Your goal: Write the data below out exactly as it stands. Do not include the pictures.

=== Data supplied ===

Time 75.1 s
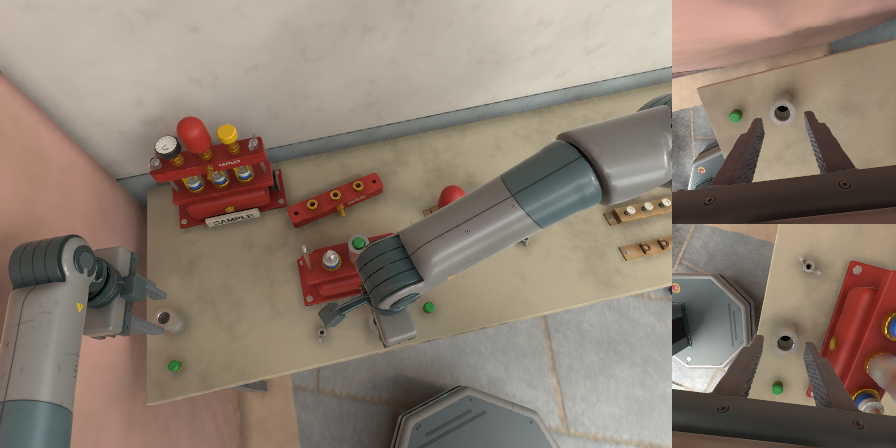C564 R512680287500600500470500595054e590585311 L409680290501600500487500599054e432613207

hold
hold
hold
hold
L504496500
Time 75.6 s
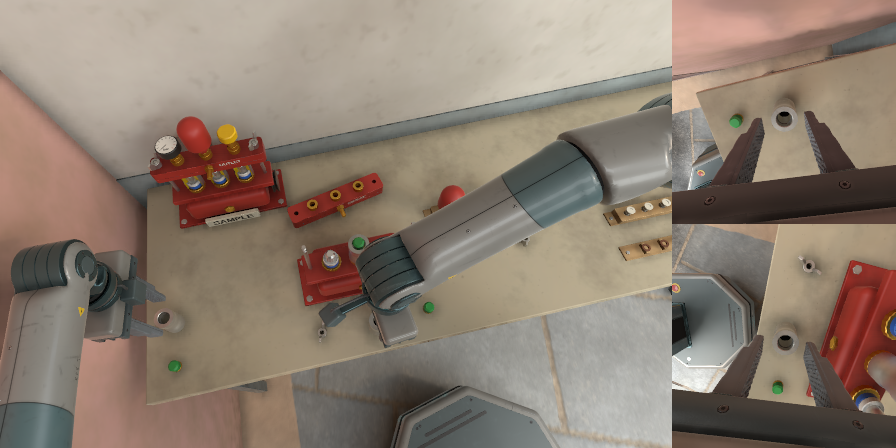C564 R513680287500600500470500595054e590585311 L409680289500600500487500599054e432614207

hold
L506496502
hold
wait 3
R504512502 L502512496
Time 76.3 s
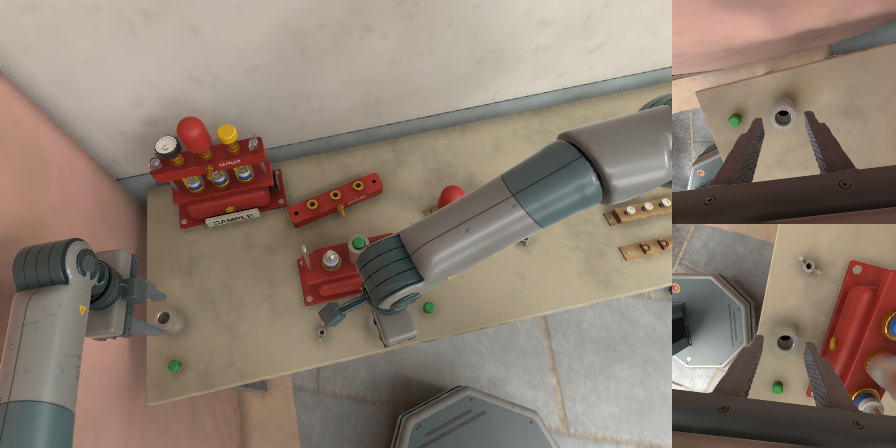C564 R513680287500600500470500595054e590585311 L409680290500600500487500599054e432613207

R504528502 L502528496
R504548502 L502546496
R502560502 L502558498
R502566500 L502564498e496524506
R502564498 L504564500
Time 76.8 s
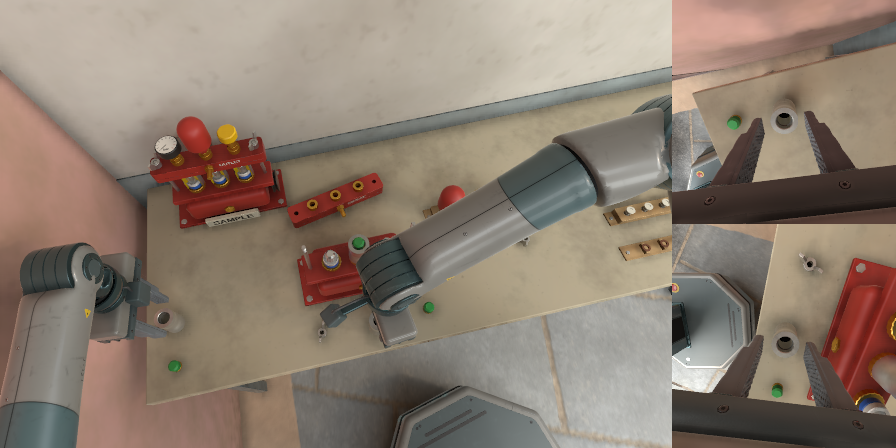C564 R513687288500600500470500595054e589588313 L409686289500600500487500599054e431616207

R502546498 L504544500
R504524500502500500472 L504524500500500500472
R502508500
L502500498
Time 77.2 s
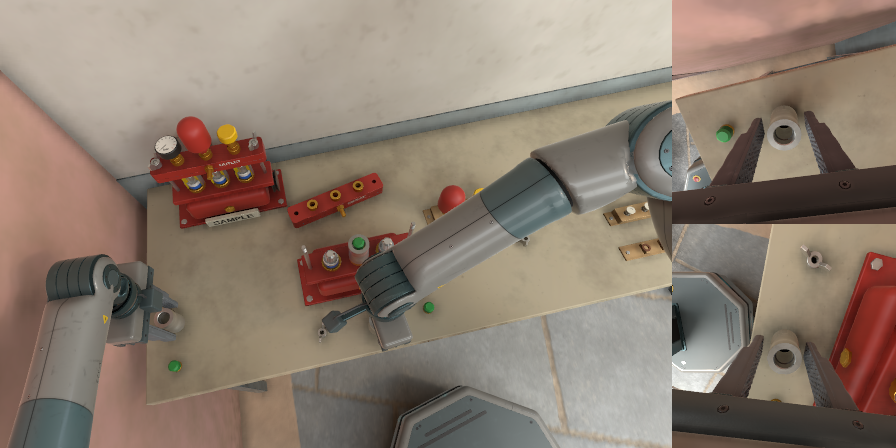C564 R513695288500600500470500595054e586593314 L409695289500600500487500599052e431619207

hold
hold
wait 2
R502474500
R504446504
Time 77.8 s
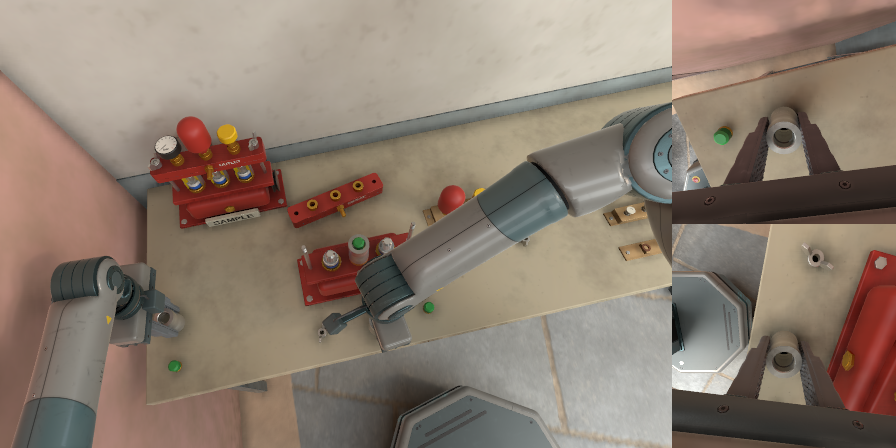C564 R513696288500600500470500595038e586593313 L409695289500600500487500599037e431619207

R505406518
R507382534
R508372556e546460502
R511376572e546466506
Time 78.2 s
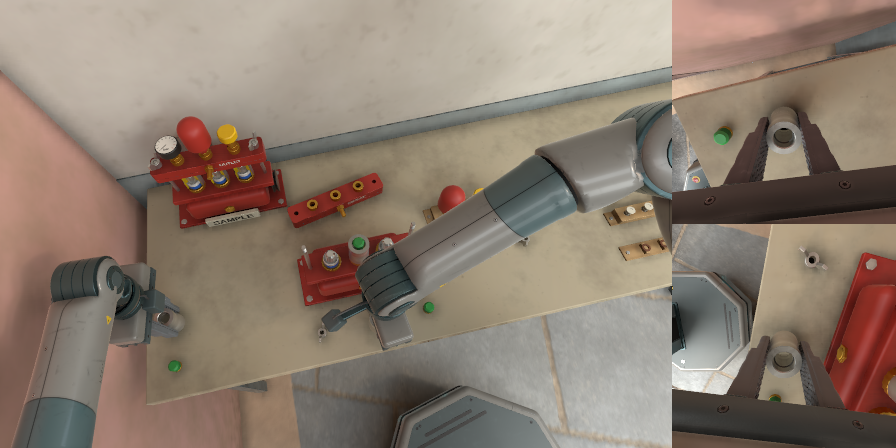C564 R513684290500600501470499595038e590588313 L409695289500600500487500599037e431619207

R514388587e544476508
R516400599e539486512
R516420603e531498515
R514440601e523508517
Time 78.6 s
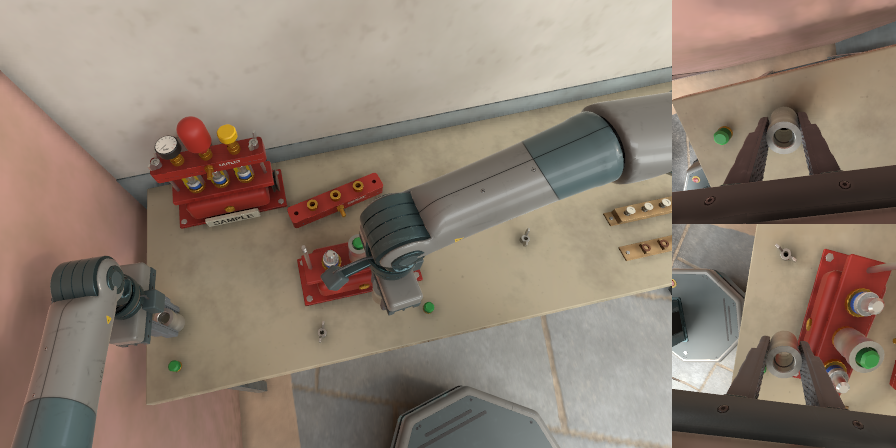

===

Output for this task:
Time 75.1 s
C564 R512680287500600500470500595054e590585311 L409680290501600500487500599054e432613207

hold
hold
hold
hold
L504496500
Time 75.6 s
C564 R513680287500600500470500595054e590585311 L409680289500600500487500599054e432614207

hold
L506496502
hold
wait 3
R504512502 L502512496
Time 76.3 s
C564 R513680287500600500470500595054e590585311 L409680290500600500487500599054e432613207

R504528502 L502528496
R504548502 L502546496
R502560502 L502558498
R502566500 L502564498e496524506
R502564498 L504564500
Time 76.8 s
C564 R513687288500600500470500595054e589588313 L409686289500600500487500599054e431616207

R502546498 L504544500
R504524500502500500472 L504524500500500500472
R502508500
L502500498
Time 77.2 s
C564 R513695288500600500470500595054e586593314 L409695289500600500487500599052e431619207

hold
hold
wait 2
R502474500
R504446504
Time 77.8 s
C564 R513696288500600500470500595038e586593313 L409695289500600500487500599037e431619207

R505406518
R507382534
R508372556e546460502
R511376572e546466506
Time 78.2 s
C564 R513684290500600501470499595038e590588313 L409695289500600500487500599037e431619207

R514388587e544476508
R516400599e539486512
R516420603e531498515
R514440601e523508517
Time 78.6 s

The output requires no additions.